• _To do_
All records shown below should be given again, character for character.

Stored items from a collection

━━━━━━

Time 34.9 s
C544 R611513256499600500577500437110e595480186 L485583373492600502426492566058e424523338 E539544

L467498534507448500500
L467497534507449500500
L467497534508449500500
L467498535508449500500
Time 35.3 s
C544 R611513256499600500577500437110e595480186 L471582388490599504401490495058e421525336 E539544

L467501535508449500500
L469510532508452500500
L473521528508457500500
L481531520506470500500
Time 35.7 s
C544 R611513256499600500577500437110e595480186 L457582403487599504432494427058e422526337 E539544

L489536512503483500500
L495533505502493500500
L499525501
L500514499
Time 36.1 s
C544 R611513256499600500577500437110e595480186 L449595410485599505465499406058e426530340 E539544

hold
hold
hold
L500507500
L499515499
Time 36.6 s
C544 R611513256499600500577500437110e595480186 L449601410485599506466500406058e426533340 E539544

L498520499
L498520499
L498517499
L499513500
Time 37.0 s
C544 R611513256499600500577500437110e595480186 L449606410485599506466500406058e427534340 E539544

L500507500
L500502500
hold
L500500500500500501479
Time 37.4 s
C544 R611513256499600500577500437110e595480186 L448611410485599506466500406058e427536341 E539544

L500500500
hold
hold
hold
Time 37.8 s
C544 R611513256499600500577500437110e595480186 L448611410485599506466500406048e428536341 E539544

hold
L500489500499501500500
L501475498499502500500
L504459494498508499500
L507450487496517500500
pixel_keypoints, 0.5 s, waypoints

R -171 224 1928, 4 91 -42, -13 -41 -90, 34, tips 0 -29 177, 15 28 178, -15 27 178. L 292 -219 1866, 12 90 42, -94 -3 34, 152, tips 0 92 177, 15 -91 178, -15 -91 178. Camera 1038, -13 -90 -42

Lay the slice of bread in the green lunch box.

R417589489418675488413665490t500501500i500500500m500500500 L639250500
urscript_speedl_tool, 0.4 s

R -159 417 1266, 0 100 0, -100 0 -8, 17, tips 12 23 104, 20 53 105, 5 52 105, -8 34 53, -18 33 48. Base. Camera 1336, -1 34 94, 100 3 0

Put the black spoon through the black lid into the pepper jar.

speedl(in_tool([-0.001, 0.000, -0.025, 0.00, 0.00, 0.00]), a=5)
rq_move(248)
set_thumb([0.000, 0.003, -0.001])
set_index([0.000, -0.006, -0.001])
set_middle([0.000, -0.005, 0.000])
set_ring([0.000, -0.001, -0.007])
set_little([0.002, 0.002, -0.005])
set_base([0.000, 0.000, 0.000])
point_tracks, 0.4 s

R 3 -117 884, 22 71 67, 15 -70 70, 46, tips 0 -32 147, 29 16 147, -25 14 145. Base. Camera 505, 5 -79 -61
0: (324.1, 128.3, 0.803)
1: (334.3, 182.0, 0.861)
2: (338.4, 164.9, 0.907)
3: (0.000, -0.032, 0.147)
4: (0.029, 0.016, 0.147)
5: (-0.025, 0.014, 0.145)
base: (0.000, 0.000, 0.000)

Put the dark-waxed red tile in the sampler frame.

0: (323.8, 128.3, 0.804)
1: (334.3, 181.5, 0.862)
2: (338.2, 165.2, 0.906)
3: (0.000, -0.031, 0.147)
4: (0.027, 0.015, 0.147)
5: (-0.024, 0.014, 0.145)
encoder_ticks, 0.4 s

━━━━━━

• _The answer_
Time 34.9 s
C544 R611513256499600500577500437110e595480186 L485583373492600502426492566058e424523338 E539544

L467498534507448500500
L467497534507449500500
L467497534508449500500
L467498535508449500500
Time 35.3 s
C544 R611513256499600500577500437110e595480186 L471582388490599504401490495058e421525336 E539544

L467501535508449500500
L469510532508452500500
L473521528508457500500
L481531520506470500500
Time 35.7 s
C544 R611513256499600500577500437110e595480186 L457582403487599504432494427058e422526337 E539544

L489536512503483500500
L495533505502493500500
L499525501
L500514499
Time 36.1 s
C544 R611513256499600500577500437110e595480186 L449595410485599505465499406058e426530340 E539544

hold
hold
hold
L500507500
L499515499
Time 36.6 s
C544 R611513256499600500577500437110e595480186 L449601410485599506466500406058e426533340 E539544

L498520499
L498520499
L498517499
L499513500
Time 37.0 s
C544 R611513256499600500577500437110e595480186 L449606410485599506466500406058e427534340 E539544

L500507500
L500502500
hold
L500500500500500501479
Time 37.4 s
C544 R611513256499600500577500437110e595480186 L448611410485599506466500406058e427536341 E539544

L500500500
hold
hold
hold
Time 37.8 s
C544 R611513256499600500577500437110e595480186 L448611410485599506466500406048e428536341 E539544

hold
L500489500499501500500
L501475498499502500500
L504459494498508499500
L507450487496517500500
pixel_keypoints, 0.5 s, waypoints

R -171 224 1928, 4 91 -42, -13 -41 -90, 34, tips 0 -29 177, 15 28 178, -15 27 178. L 292 -219 1866, 12 90 42, -94 -3 34, 152, tips 0 92 177, 15 -91 178, -15 -91 178. Camera 1038, -13 -90 -42

Lay the slice of bread in the green lunch box.

R417589489418675488413665490t500501500i500500500m500500500 L639250500
urscript_speedl_tool, 0.4 s

R -159 417 1266, 0 100 0, -100 0 -8, 17, tips 12 23 104, 20 53 105, 5 52 105, -8 34 53, -18 33 48. Base. Camera 1336, -1 34 94, 100 3 0

Put the black spoon through the black lid into the pepper jar.

speedl(in_tool([-0.001, 0.000, -0.025, 0.00, 0.00, 0.00]), a=5)
rq_move(248)
set_thumb([0.000, 0.003, -0.001])
set_index([0.000, -0.006, -0.001])
set_middle([0.000, -0.005, 0.000])
set_ring([0.000, -0.001, -0.007])
set_little([0.002, 0.002, -0.005])
set_base([0.000, 0.000, 0.000])
point_tracks, 0.4 s

R 3 -117 884, 22 71 67, 15 -70 70, 46, tips 0 -32 147, 29 16 147, -25 14 145. Base. Camera 505, 5 -79 -61
0: (324.1, 128.3, 0.803)
1: (334.3, 182.0, 0.861)
2: (338.4, 164.9, 0.907)
3: (0.000, -0.032, 0.147)
4: (0.029, 0.016, 0.147)
5: (-0.025, 0.014, 0.145)
base: (0.000, 0.000, 0.000)

Put the dark-waxed red tile in the sampler frame.

0: (323.8, 128.3, 0.804)
1: (334.3, 181.5, 0.862)
2: (338.2, 165.2, 0.906)
3: (0.000, -0.031, 0.147)
4: (0.027, 0.015, 0.147)
5: (-0.024, 0.014, 0.145)
encoder_ticks, 0.4 s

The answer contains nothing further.